Modern robots have the ability to sense their environment and understand human language. However, what they don’t know is often more important than what they do know. Teaching robots to ask for help is crucial in enhancing their safety and efficiency.
A new method has been developed by engineers at Princeton University and Google to teach robots when they are uncertain. This technique involves measuring the fuzziness of human language and using that measurement to determine when robots should seek further directions. For example, if a robot is asked to pick up a bowl from a table with only one bowl, the instruction is clear. But if there are five bowls on the table, the level of uncertainty is much higher, prompting the robot to ask for clarification.

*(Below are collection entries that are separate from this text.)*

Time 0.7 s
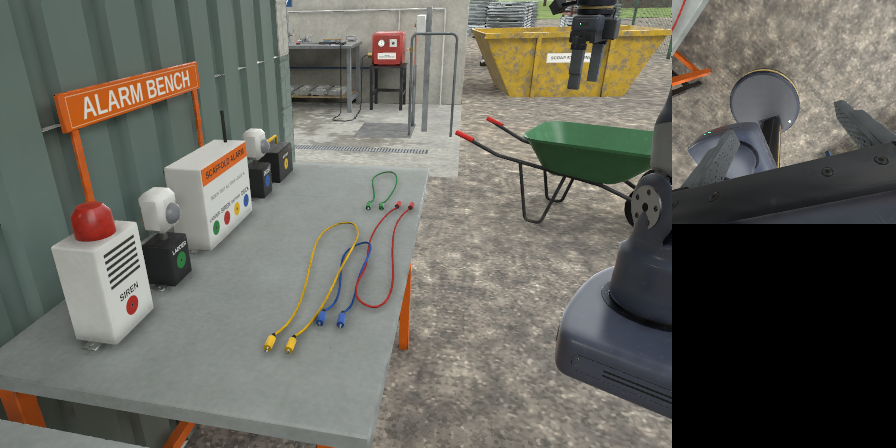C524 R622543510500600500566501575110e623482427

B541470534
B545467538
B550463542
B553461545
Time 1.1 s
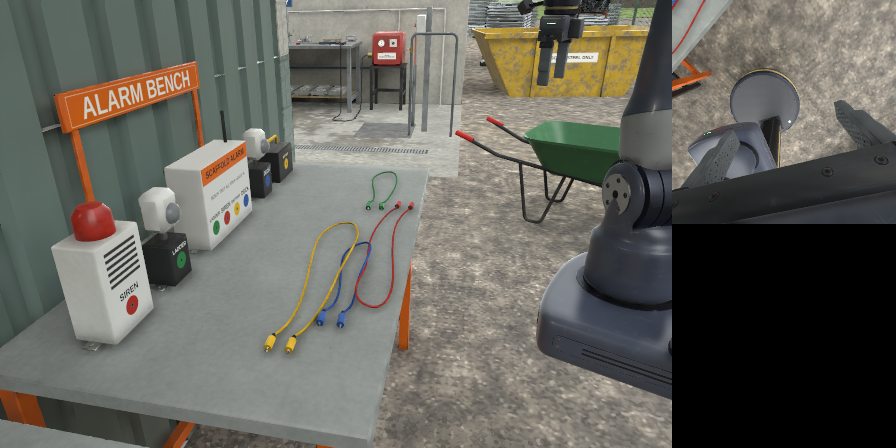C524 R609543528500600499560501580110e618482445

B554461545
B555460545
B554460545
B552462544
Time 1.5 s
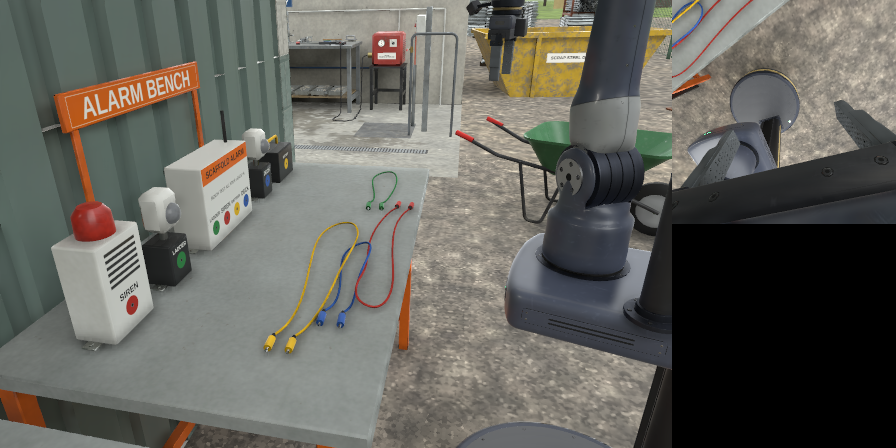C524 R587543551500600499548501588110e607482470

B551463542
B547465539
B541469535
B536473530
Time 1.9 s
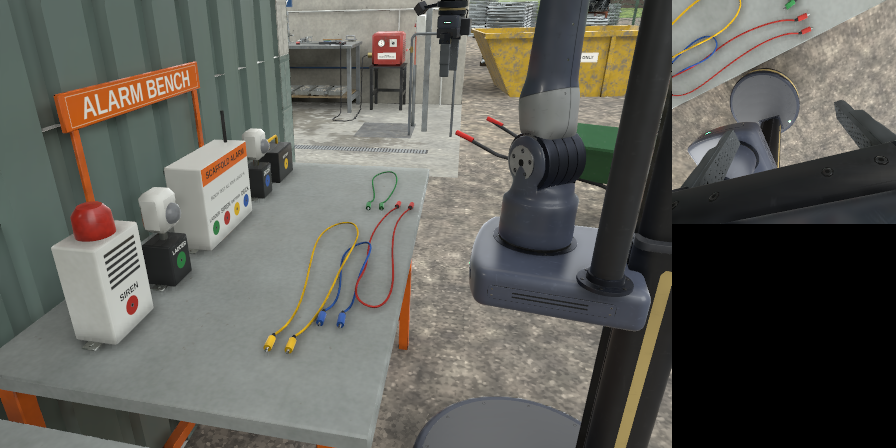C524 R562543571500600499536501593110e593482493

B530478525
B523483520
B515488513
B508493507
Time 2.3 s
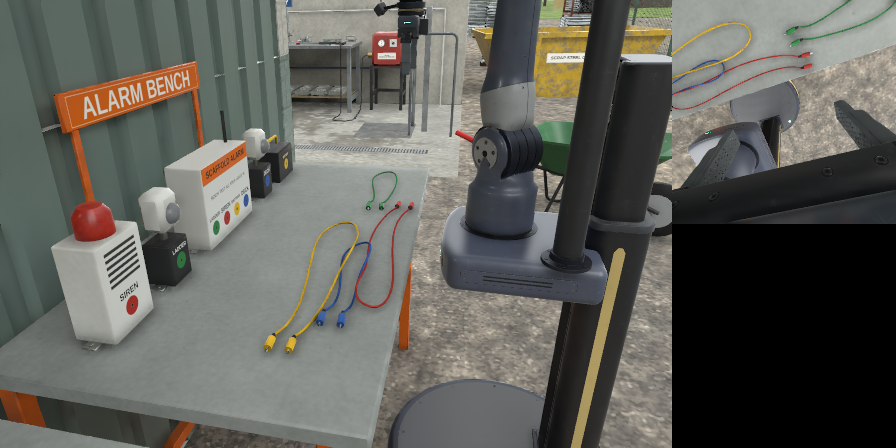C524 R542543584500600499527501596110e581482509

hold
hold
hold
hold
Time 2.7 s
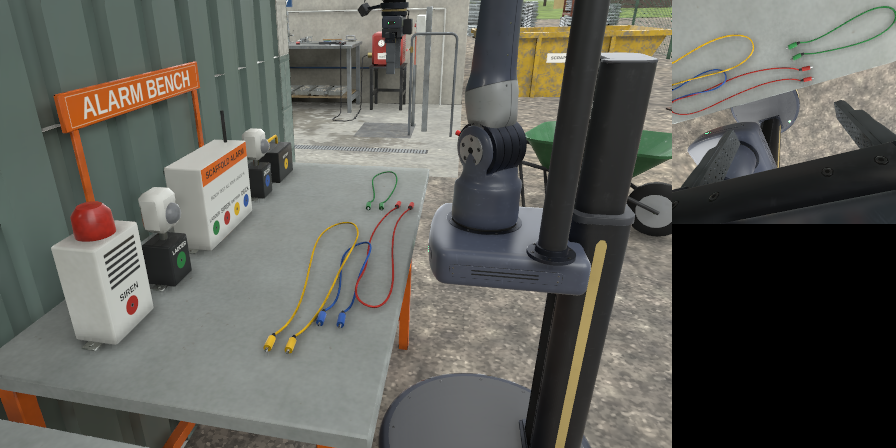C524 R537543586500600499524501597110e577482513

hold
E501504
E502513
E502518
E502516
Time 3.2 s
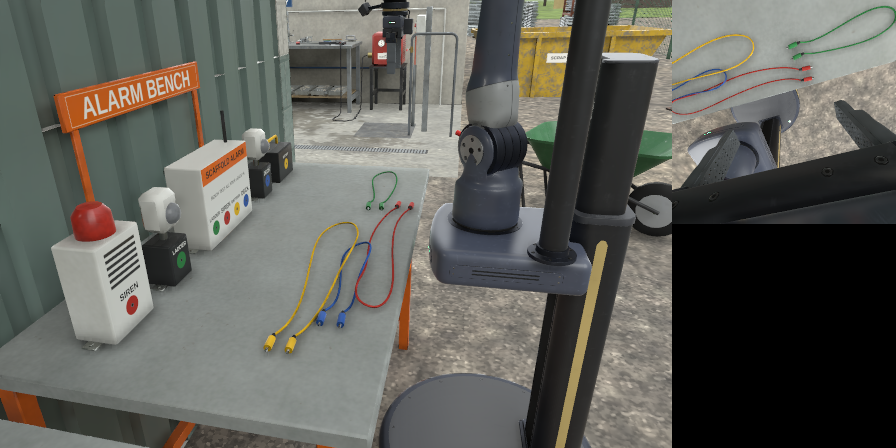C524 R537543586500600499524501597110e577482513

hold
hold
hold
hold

Since tasks are usually more complex than simple commands, engineers utilize large language models (LLMs), such as ChatGPT, to assess uncertainty in complex environments. Although LLMs enable robots to understand human language, their outputs are often unreliable. Anirudha Majumdar, an assistant professor at Princeton and the senior author of a study on this new method, emphasizes the need for LLM-based robots to be aware of their limitations and when to seek assistance.

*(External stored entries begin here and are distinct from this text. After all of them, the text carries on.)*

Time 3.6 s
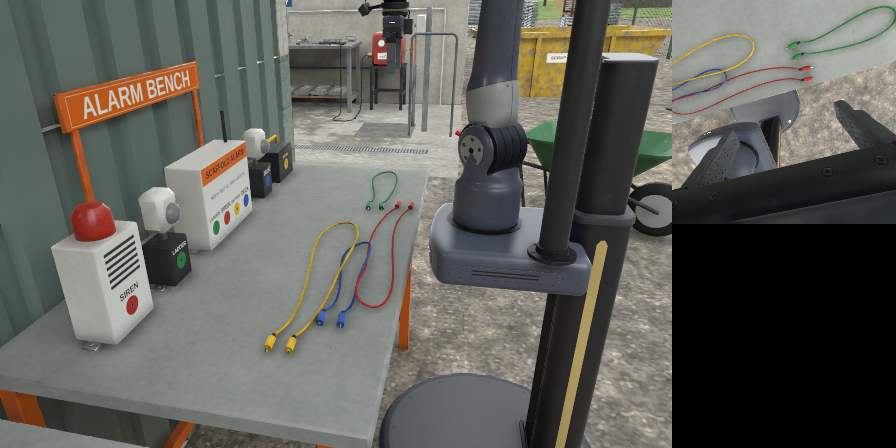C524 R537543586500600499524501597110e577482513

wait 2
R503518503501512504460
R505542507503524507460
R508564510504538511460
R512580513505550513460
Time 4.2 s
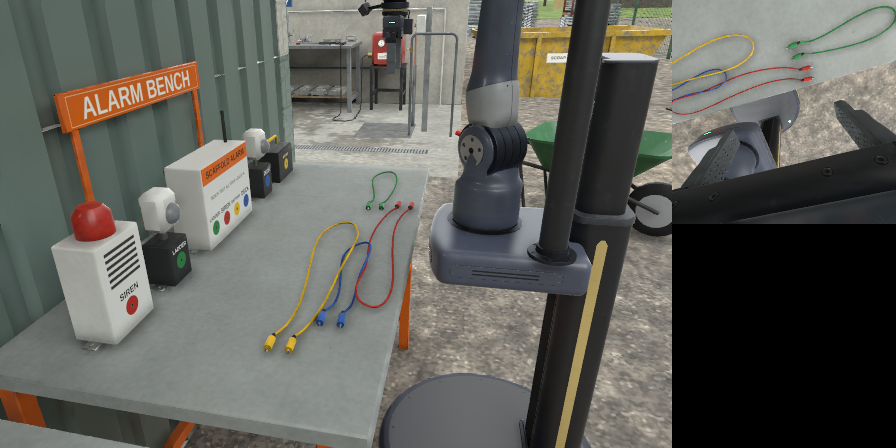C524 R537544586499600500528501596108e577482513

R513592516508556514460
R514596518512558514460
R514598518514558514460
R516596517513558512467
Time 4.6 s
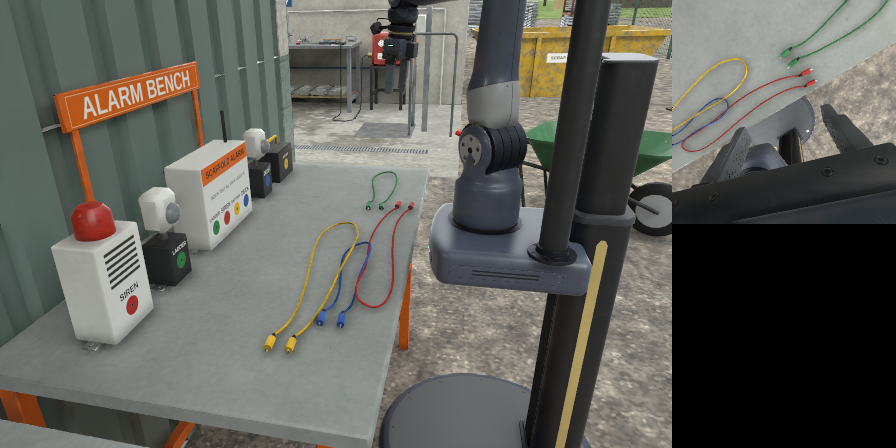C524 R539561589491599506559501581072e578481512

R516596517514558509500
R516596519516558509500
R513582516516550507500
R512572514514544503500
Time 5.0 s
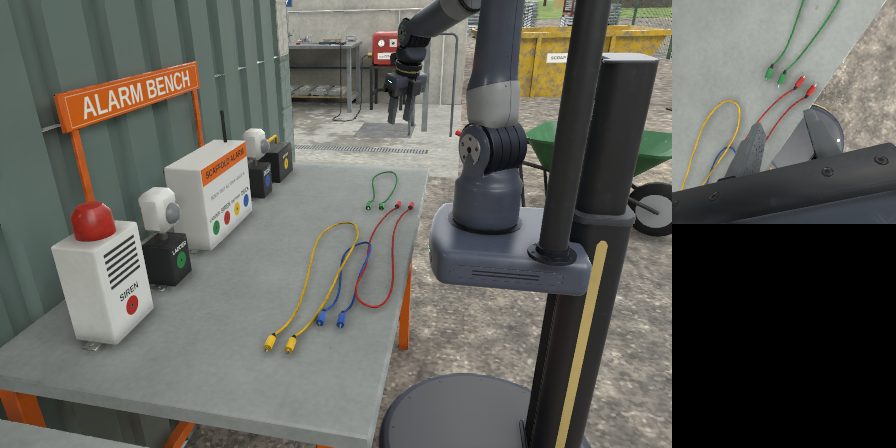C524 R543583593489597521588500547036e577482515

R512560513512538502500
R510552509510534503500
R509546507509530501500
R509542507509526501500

The system also allows the user of a robot to set a target level of success, which is associated with a specific uncertainty threshold that triggers the robot to ask for help. For instance, a surgical robot may have a lower tolerance for errors compared to a robot that is cleaning a living room.
Allen Ren, the lead author of the study and a graduate student at Princeton, explains that the goal is for the robot to ask for enough help to achieve the desired level of success while minimizing the overall assistance required. Compared to other approaches, this new method achieves high accuracy with reduced dependency on human intervention.

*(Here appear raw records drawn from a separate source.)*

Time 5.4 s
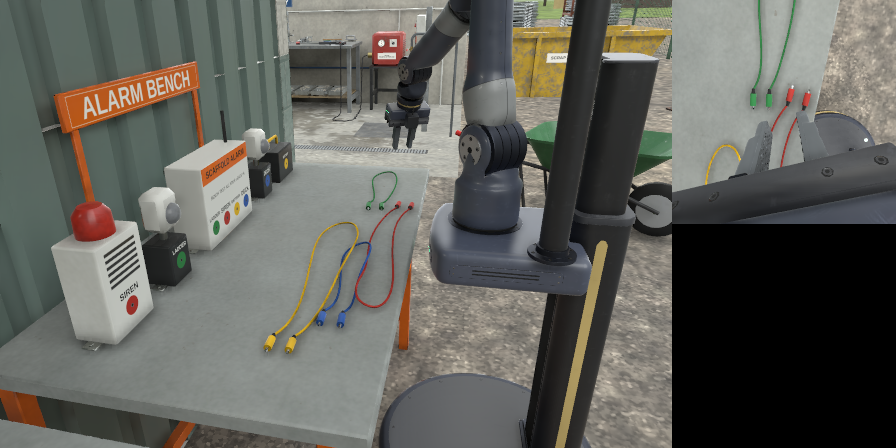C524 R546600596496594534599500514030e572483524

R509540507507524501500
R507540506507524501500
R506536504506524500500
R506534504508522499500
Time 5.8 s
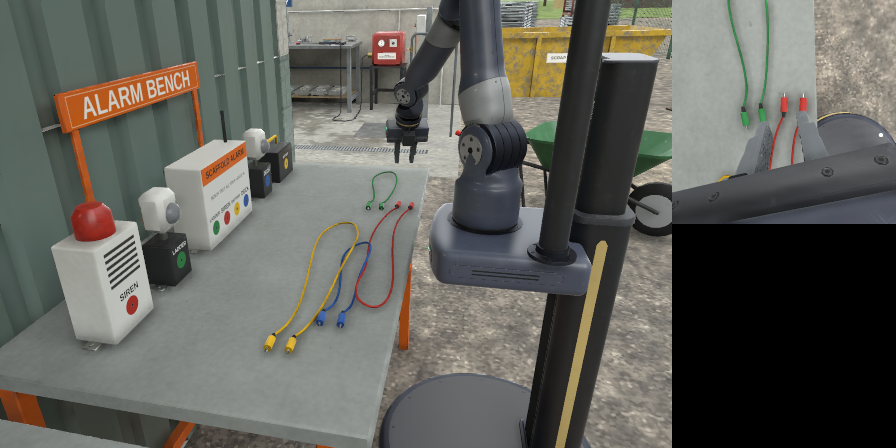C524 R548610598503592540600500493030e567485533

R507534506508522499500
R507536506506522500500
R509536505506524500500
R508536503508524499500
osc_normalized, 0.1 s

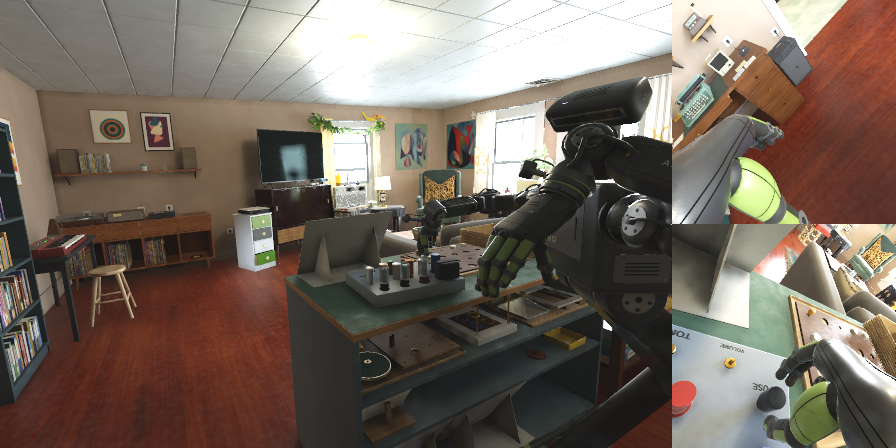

The researchers conducted experiments using a simulated robotic arm and two types of robots at Google facilities in New York City and Mountain View, California. The experiments ranged from sorting toy food items into different categories to placing a bowl in a microwave. By employing a statistical approach called conformal prediction and a user-specified success rate, the algorithm triggered requests for human help when the probabilities of different actions met a certain threshold.
The researchers highlight the significance of robots’ physical limitations in gaining insights that abstract systems cannot provide. While large language models may excel in conversation, they still have to contend with real-world constraints. The collaboration between Ren, Majumdar, and Andy Zeng from Google DeepMind was initiated after Zeng gave a talk at Princeton Robotics Seminar series, and Ren’s interest in calibrating the level of assistance a robot should seek led to the development of this new method.
Ren is now expanding this work to address challenges in active perception for robots, such as predicting the location of objects within a house based on vision and language information. This presents new obstacles in estimating uncertainty and determining when to request help.